Gara6 rappresenta un canovaccio perfetto per leggere quella pallacanestro NBA. Lo stile era Orientale, ovvero controllato, a ritmi bassi per l’evo, addirittura intimidatorio. I Cerbiatti, spalle al muro sul 2-3, nella bolgia del Boston Garden, condussero tutta la contesa senza ucciderla. La causa principale furono le (tante) palle perse, "implementate" da coach Heinsohn che scelse un approccio aggressivo, con Jo Jo White, Chaney e Havlicek che – durante la rimonta – pressavano fin dalla rimessa. Uno stilema tipicamente collegiale. Le squadre giunsero stremate al primo tempo supplementare, che si risolse in un ciapanò (finì 4-4). Il secondo overtime divenne un instant classic, uno dei momenti più alti nella storia della NBA. Il duello principale era Cowens vs Abdul-Jabbar. Dave, centro “piccolo”, marcava Kareem usando tutti i trucchi, legali e no. Il Rosso, che offensivamente giocava a cinque metri per obbligare il totem a star fuori e aprire gli spazi, era un rimbalzista clamoroso. Istinto, garra, posizione, tempismo, doti atletiche. Lo spirito, la cazzimma, di Cowens si esemplificavano nel primo – incredibile – gioco del filmato.
Il Trentatré era già l’arma totale della lega. Aveva l’arsenale completo: il gancio-cielo girando a destra, il jumper in avvicinamento col perno verso sinistra.
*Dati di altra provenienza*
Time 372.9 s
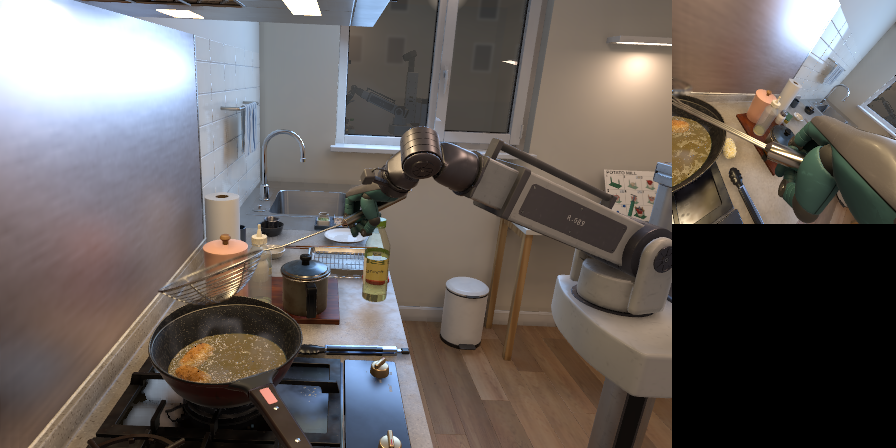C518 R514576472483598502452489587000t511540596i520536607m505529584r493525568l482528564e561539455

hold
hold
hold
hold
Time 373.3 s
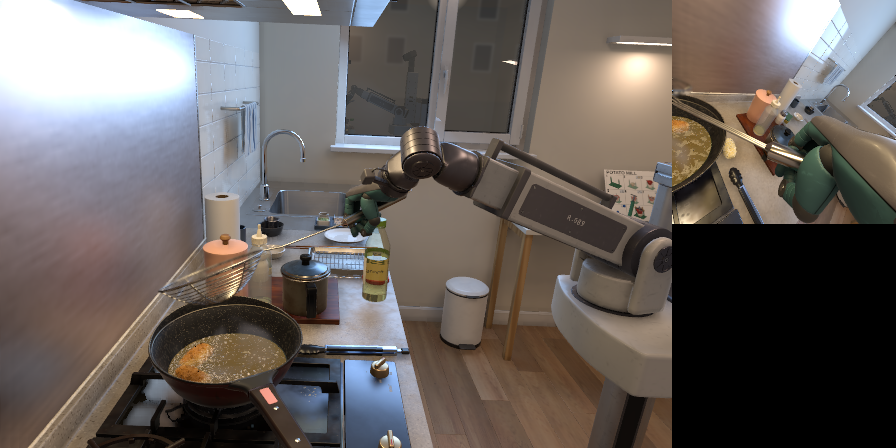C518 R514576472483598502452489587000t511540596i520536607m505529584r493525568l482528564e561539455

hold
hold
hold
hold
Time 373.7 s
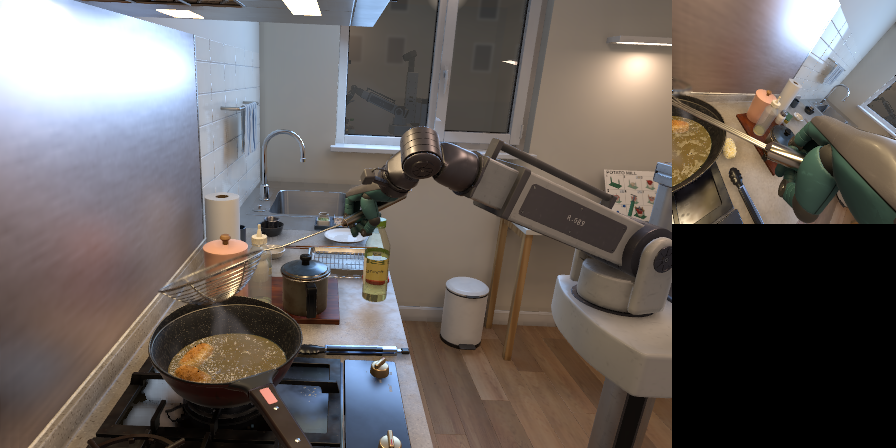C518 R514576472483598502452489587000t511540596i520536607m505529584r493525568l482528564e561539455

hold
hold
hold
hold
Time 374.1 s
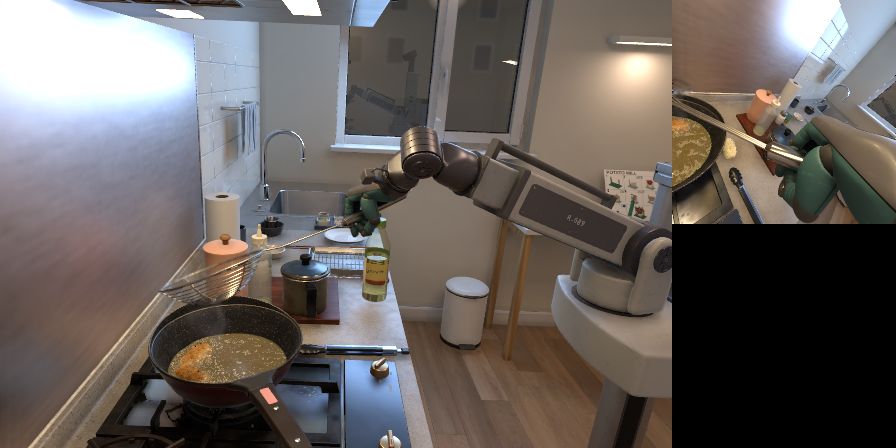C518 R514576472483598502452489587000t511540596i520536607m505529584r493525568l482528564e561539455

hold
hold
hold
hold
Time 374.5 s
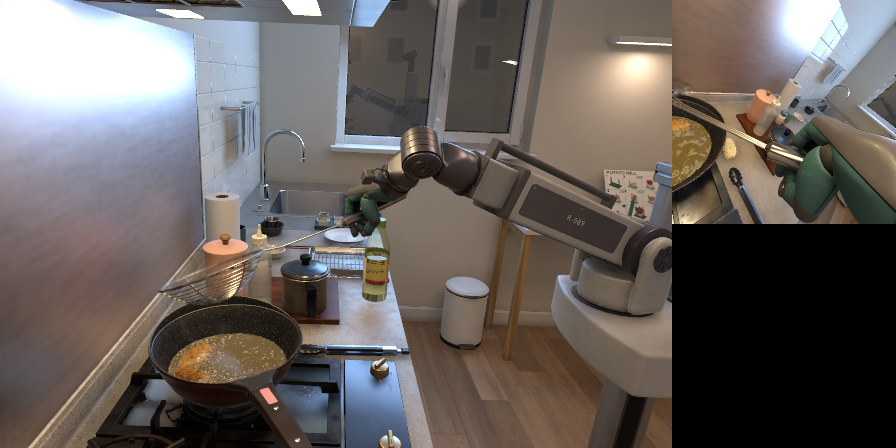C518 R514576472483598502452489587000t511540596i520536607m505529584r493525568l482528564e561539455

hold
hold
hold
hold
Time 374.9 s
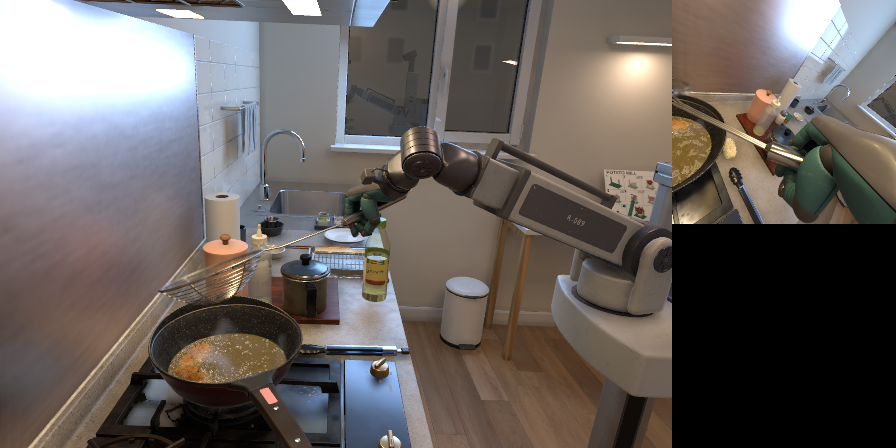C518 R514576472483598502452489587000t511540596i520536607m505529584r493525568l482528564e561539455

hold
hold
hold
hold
In post, passatore de luxe, dettava i ritmi e suggeriva i tagli ai suoi. Difensivamente, per quel tipo di basket, era perfetto: intimidatorio ma non troppo, usava la stoppata come deviazione, alterando le parabole di tiro senza cercare il numero ad effetto. Last but not least, di là era decisivo nel clutch, il go-to guy per eccellenza.
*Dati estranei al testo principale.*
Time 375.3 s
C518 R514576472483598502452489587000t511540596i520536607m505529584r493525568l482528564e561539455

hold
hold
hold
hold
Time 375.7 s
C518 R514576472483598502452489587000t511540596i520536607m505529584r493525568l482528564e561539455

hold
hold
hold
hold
Considerazioni sparse. I giochi a due erano tali: coinvolgevano il palleggiatore e il lungo che bloccava. Poco accadeva sul lato debole. La meccanica di tiro, nella media, era lenta e rivedibile: i quattro decimi di rilascio in elevazione (non in sospensione) di Steph Curry non erano immaginabili. Le ali erano facilitatori – molto versatili – che fungevano da raccordo tra gli esterni e i lunghi; nei Bucks, Dandridge (un All-Star) era notevolissimo in quel compito. I giocatori, quasi tutti provenienti da università con un programma cestistico di prima fascia, passavano meglio la palla: timing, tecnica individuale, lettura. Anticipiamo qualsiasi annotazione nostalgica: quel college basketball non esiste più. A quei tempi gli allenatori NCAA erano insegnanti (di pallacanestro), oggi soprattutto reclutatori.
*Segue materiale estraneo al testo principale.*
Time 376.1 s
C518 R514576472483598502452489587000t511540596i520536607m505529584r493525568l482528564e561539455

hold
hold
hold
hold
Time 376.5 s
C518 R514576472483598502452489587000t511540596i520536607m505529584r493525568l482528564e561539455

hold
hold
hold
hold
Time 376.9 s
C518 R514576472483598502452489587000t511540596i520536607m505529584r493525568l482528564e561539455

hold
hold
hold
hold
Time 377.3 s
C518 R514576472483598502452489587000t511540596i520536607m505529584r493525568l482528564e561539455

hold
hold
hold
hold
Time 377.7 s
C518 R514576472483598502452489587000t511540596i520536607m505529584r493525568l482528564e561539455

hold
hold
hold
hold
L’ultimo parziale, leggendario, visse sul continuo alternarsi del risultato. Subito, sette punti di un enciclopedico Havlicek e quattro di Big O. Hondo era l’epitome dello swingman, riassumeva tre ruoli in uno. Versatile, essenziale, mai un gesto inutile: un vincente. Segnava sfruttando gli stagger o col palleggio, arresto e tiro; all’occorrenza fungeva da regista e collante. E difendeva tosto. Punto di congiunzione con la dinastia dei Sessanta, guidava con l’esempio: il campione più sottovalutato nella storia del gioco? Sul 99-98 Celtics, a 1’26” dalla fine, Cowens commise il sesto fallo. L’asse Dandridge-Davis, con un jumper ai limiti del circus shot, confezionò l’ennesimo sorpasso: saranno dieci in cinque minuti. A sette secondi dalla sirena, nel pandemonio, un Havlicek intoccabile scavalcò la mano protesa di Kareem e realizzò il 101-100. Il dodicesimo bandierone sulle volte del Garden era già pronto. Rimessa di Robertson al Trentatré che, in corsa, uscendo dal campo, dai quattro metri e mezzo, infilò il più incredibile dei tiri vincenti.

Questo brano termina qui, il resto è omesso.